Monthly Archives: November 2018

Paper Folding Video Explanations in Geometry

I love giving students genuinely different ways to show their understanding. In Geometry this year, I have been having students record screencasts to explain paper folding phenomena. Basically, I walk them through a paper folding exercise (details below on the two I have done so far) that has a surprising or interesting result. Then we talk about as a class why it’s happening – they try to figure it out together, and I help them figure it out through a full class discussion. Then, they go home and record a video of them explaining the idea, showing me physically on the paper what is happening and why. I give them feedback and they record again!
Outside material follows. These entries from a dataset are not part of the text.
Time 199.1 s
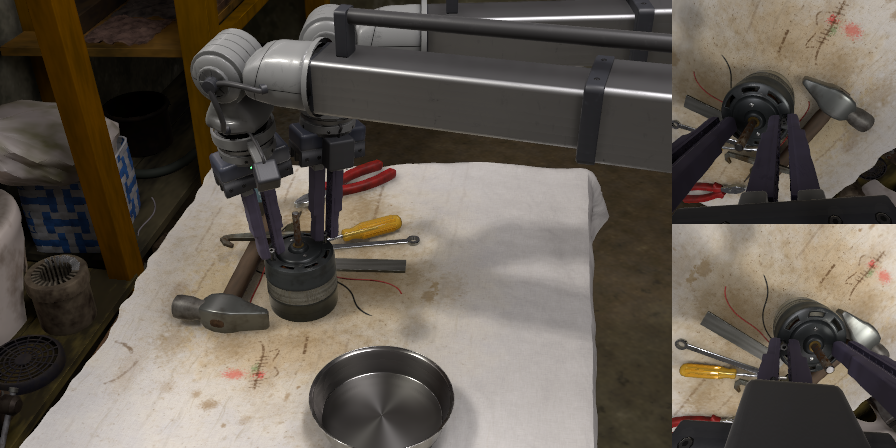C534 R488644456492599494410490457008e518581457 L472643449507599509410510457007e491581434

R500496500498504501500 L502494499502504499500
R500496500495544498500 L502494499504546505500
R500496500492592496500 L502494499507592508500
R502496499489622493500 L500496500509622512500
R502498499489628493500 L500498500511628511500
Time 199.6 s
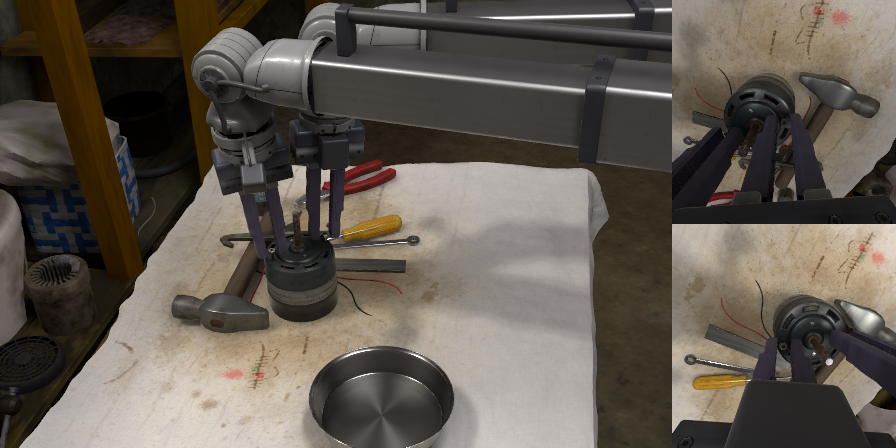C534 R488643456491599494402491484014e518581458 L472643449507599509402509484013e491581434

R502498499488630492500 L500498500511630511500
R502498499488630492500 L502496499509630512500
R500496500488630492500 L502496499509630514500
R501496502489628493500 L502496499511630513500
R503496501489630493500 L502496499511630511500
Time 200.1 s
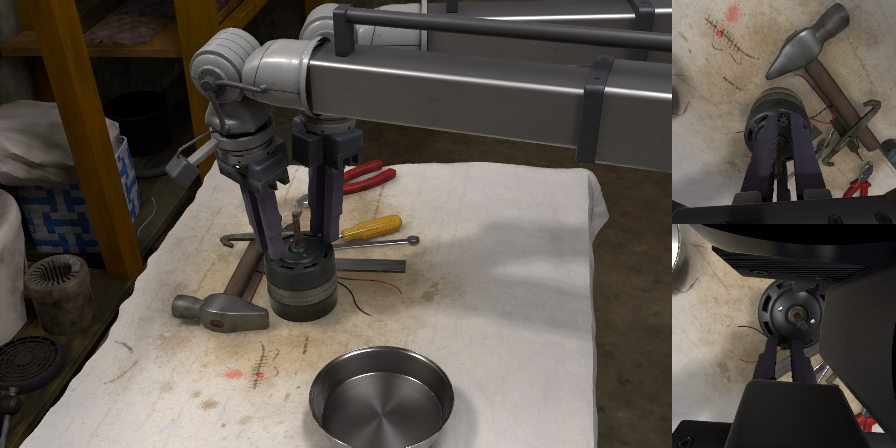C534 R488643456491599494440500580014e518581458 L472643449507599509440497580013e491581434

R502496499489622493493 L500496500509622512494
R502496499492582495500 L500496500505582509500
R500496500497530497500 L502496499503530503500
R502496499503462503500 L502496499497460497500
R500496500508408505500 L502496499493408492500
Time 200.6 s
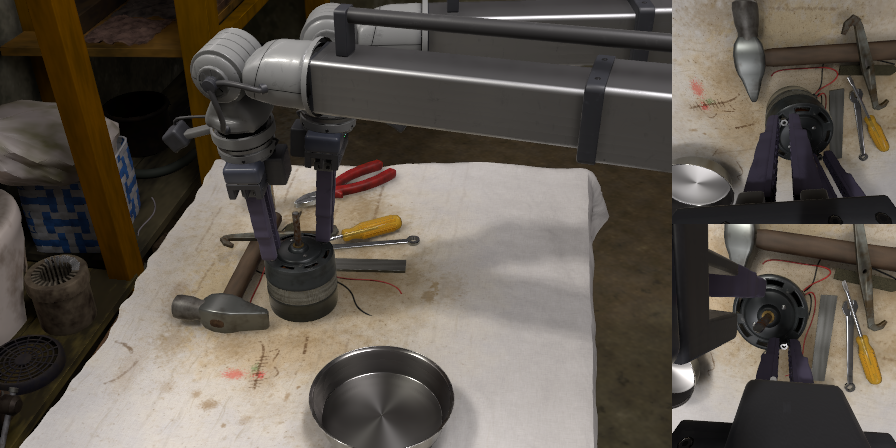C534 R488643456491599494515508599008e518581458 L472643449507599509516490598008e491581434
I have found it a great way to engage them in geometrical argument without the annoying technicalities of written proofs.

flipgrid

(Here, a student is using the physicality of the paper to show why when you fold a point onto another point, all the points on the fold are equidistant from the two points)

For video collection, I use Flipgrid which makes things SO EASY. They all go in one place and no one has to worry about saving or uploading files. I limit them to 2 or 3 minutes so that they have to be efficient and I can view them easily.
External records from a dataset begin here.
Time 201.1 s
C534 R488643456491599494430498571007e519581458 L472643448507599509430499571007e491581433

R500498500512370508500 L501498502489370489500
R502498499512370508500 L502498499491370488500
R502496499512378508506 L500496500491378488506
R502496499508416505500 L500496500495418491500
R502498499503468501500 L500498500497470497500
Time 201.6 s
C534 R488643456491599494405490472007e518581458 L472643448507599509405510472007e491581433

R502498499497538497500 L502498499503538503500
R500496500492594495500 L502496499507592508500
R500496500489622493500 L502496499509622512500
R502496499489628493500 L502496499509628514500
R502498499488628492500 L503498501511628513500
PAPER FOLDING CONJECTURE 1:
(from Sam)

paper folding-page-1

1. Fold up one corner of the paper in any direction so long as the crease goes between two adjacent sides.
2. Then, fold an adjacent corner up so that it meets the side of the fold already there.
Any conjectures? Students will come up with lots of things, but the fun ones to argue are: Why is that bottom angle a right angle? Why are the two triangles that you made from the folds similar?

PAPER FOLDING CONJECTURE 2:
(from an Illustrative Mathematics Task that I CAN’T FIND right now, halp!)

circle

1. Draw two points on a piece of paper. Fold the paper so that
Any conjectures? We had been talking about perpendicular bisectors, so most students immediately saw that this was a perpendicular bisector. Can you argue that all the points on this line are equidistant from the original two points?
2. Now draw a third point.
3. Fold the other two combos of points onto each other (so if the first fold was from A to B, then fold B to C and A to C).
4. Locate the point that they all meet.
Wait why do they all meet at one point?
5. Now draw a circle with the center at that point, and use the radius as one of the original points.
My circle goes through all 3 points! Why did that happen?

Homework Response Randomization

In my precal (pre-cal, pre-calc, precalculus, Precalc, p-Rec-aLk) class, I have multi-day homework assignments that I collect infrequently, a structure that works great for older kids who can plan their own time out well. But I was struggling figuring out how to deal with homework in my geometry class, as I think freshman needed the daily *umph* to keep them going. I wanted a structure allows for:

  • Accountability to work hard on it for both completion and understanding
  • Feedback on their work
  • A workload that I can handle

So I adapted a mode from colleagues at my last school who would roll a dice to see what happens. The system incorporates a little bit of randomness and has been kind of fun. Students, as a class, pick a number from 1-6 and behind that black box is the option for what is going to happen for that day:

homework sys

If 3 is picked day 1, then that is used up, and we pick the other numbers on successive days until we get through the cycle. Then I shuffle the options behind them and we start the cycle anew. My options right now are:

  • Homework Quiz (no notes)
  • Homework Quiz (notes)
  • Sight Check (x2)
  • Collect
  • No Check – everyone gets full credit

I give them 10 minutes in the beginning of class to check homework, and the homework quizzes are literally just a problem directly from the homework, so the idea is, if they worked hard on the homework and fixed any small issues they had with them in the first 10 minutes, they should have no problem on the quizzes (spoiler alert: the kids who don’t do homework well have a big problem here, but at least they are realizing it?). The sight checks are just for completion, and the collected homework is graded on completion PLUS the corrections that they did in the first 10 minutes of class – I’m trying to encourage them to use that time really well and then give them feedback on how to do that…

Things that I have liked about this:

  • It has been fun! The reveal every day is actually hilarious, though I have gotten in trouble with the teachers next door for noise a few times :).
  • It has reduced my workload without really reducing what they get out of homework. Sometimes, I tip the scale by hiding what I want to happen behind all the boxes (i.e. if it’s a good day for me to collect).
  • The homework quizzes are good for both me and them for REAL feedback opportunities (no one looks at what you write on their homework…) and as a low-stakes way for them to assess their own knowledge
  • I also thought the homework quizzes would take forever – they take about 7 minutes or so, but it’s 7 minutes where they are rehashing their thinking about an important problem, so I’ve found it useful and a good tradeoff for instructional time.
  • Going through the cycle as opposed to rolling evens out the workload a lot and ensures that there are quizzes at regular intervals.